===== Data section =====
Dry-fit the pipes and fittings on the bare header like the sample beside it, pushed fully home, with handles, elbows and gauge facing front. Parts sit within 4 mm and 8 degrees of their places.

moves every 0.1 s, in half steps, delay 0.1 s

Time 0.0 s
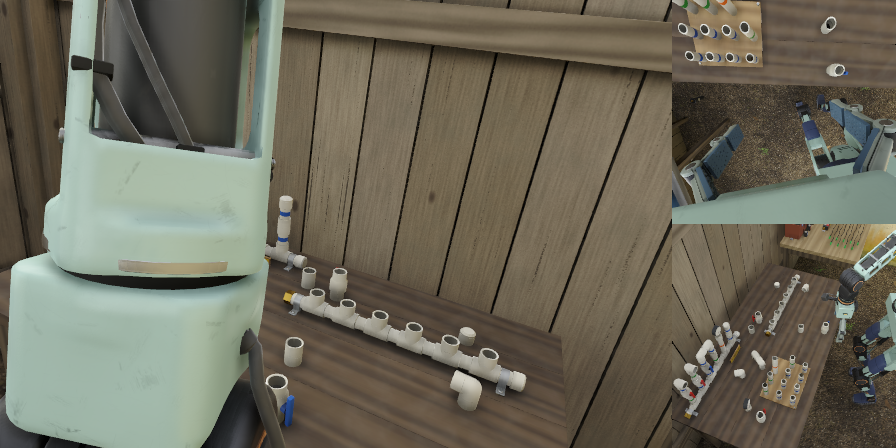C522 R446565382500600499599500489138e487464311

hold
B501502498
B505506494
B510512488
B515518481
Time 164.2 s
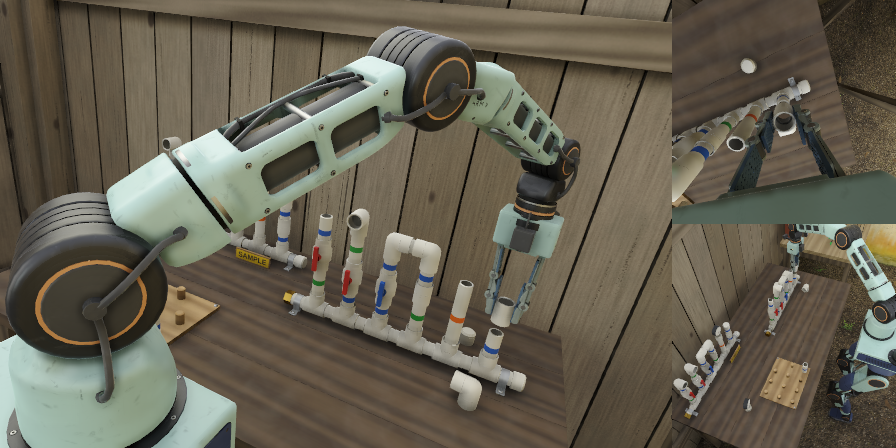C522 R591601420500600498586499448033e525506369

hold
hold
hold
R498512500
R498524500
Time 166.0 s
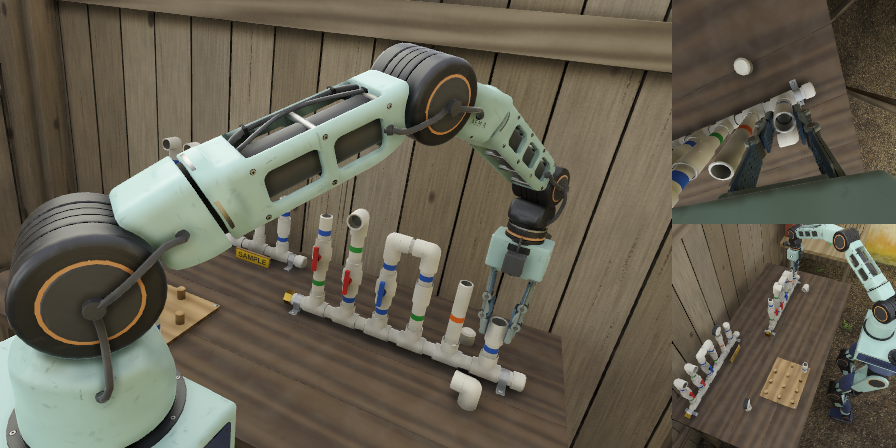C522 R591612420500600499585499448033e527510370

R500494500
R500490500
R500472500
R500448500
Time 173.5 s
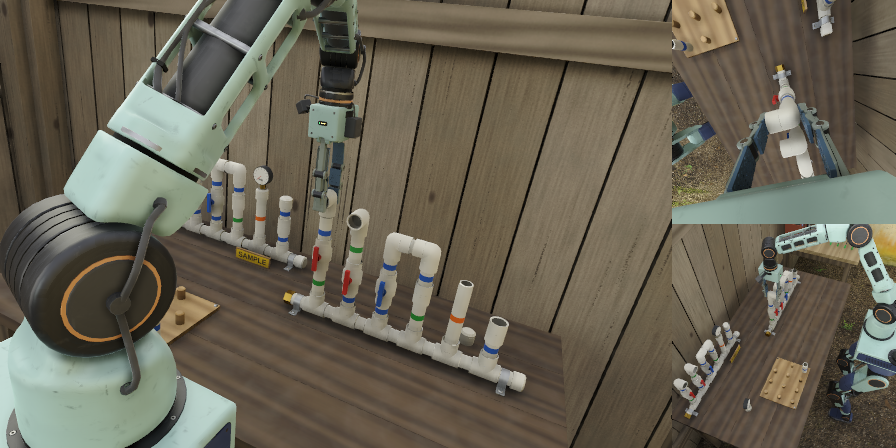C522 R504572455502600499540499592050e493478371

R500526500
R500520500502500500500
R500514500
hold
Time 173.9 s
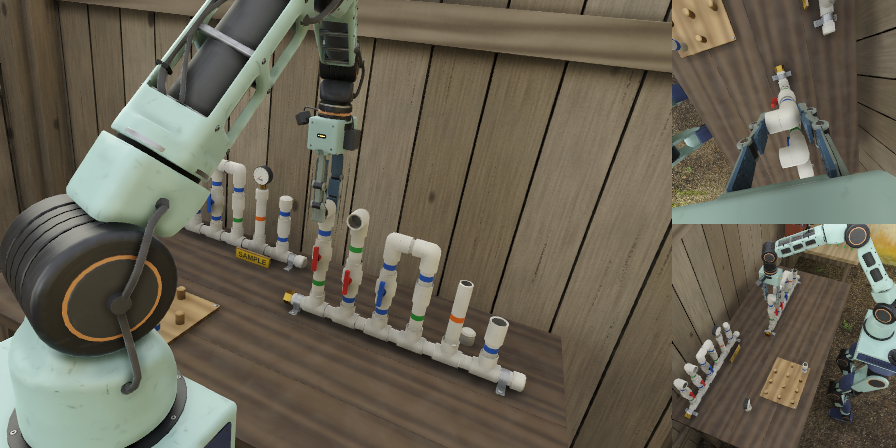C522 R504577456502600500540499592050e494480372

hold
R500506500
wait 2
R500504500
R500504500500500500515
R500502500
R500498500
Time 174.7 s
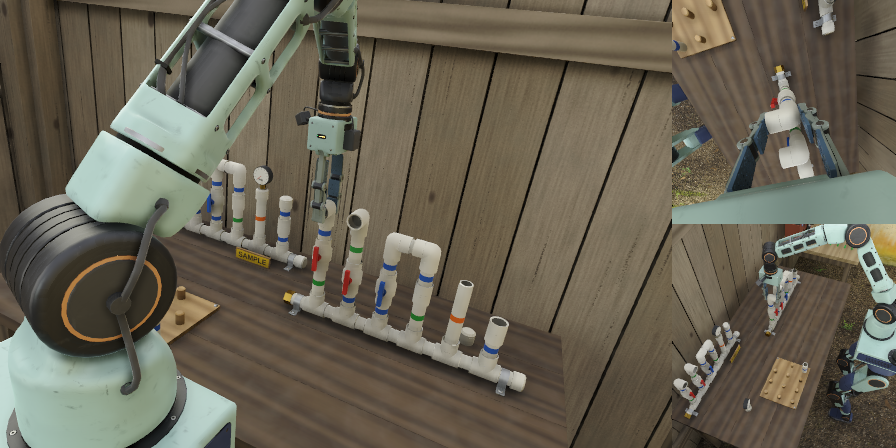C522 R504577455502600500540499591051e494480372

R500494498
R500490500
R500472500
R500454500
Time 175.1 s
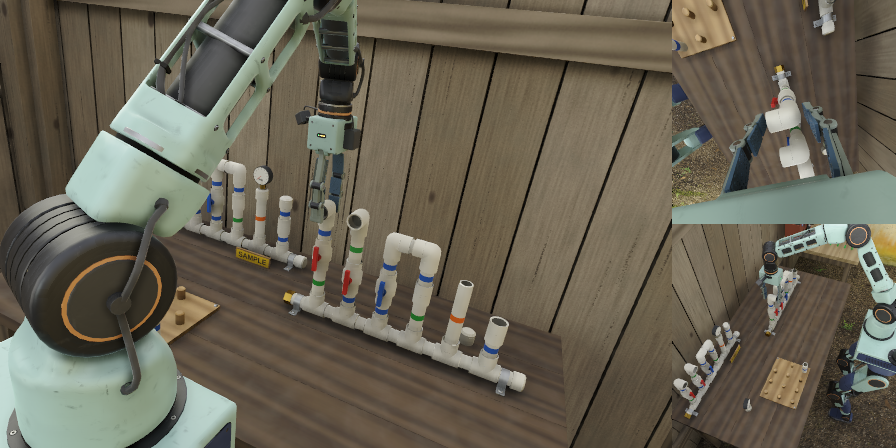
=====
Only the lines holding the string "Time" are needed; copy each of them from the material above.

Time 0.0 s
Time 164.2 s
Time 166.0 s
Time 173.5 s
Time 173.9 s
Time 174.7 s
Time 175.1 s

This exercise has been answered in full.